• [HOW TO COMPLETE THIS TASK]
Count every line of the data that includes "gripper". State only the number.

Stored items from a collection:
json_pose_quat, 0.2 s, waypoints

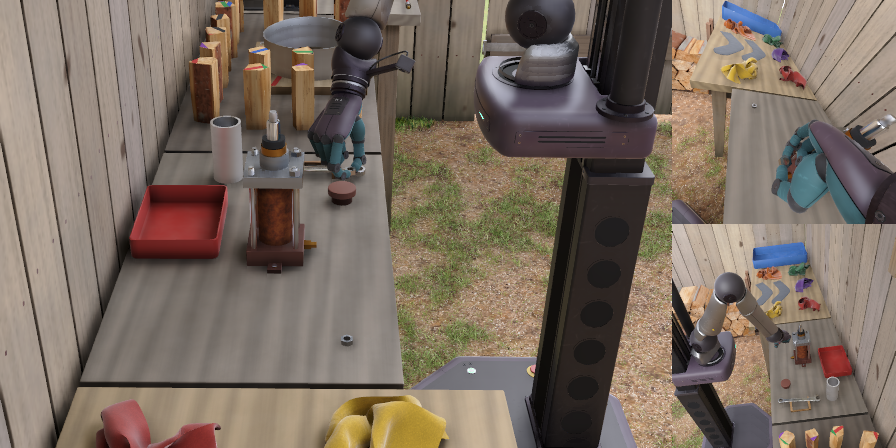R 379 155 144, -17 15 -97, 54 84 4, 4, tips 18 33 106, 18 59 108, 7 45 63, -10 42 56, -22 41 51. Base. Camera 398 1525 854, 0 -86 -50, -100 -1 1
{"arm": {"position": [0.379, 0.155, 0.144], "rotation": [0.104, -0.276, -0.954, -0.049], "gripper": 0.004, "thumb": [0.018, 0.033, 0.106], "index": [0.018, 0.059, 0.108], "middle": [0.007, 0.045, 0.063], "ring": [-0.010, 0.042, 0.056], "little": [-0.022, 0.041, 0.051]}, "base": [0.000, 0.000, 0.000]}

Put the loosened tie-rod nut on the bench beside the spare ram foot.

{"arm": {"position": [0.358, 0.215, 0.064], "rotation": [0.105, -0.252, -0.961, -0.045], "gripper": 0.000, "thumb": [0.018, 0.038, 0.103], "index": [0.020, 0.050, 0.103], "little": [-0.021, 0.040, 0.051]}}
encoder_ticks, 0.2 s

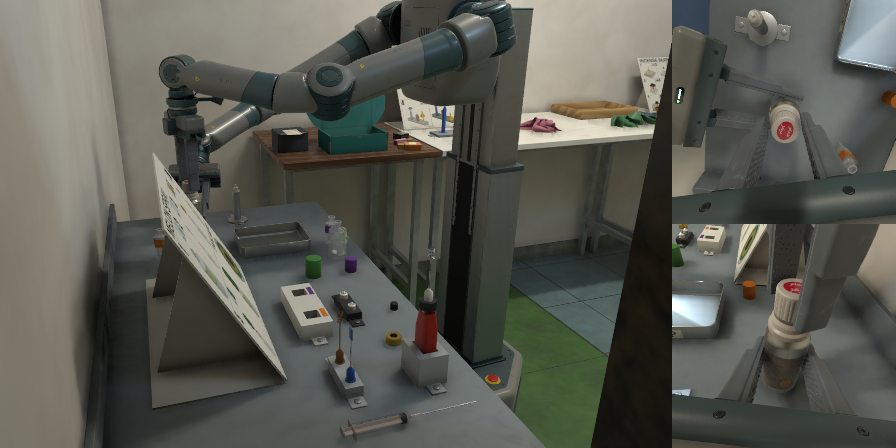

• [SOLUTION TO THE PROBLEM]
2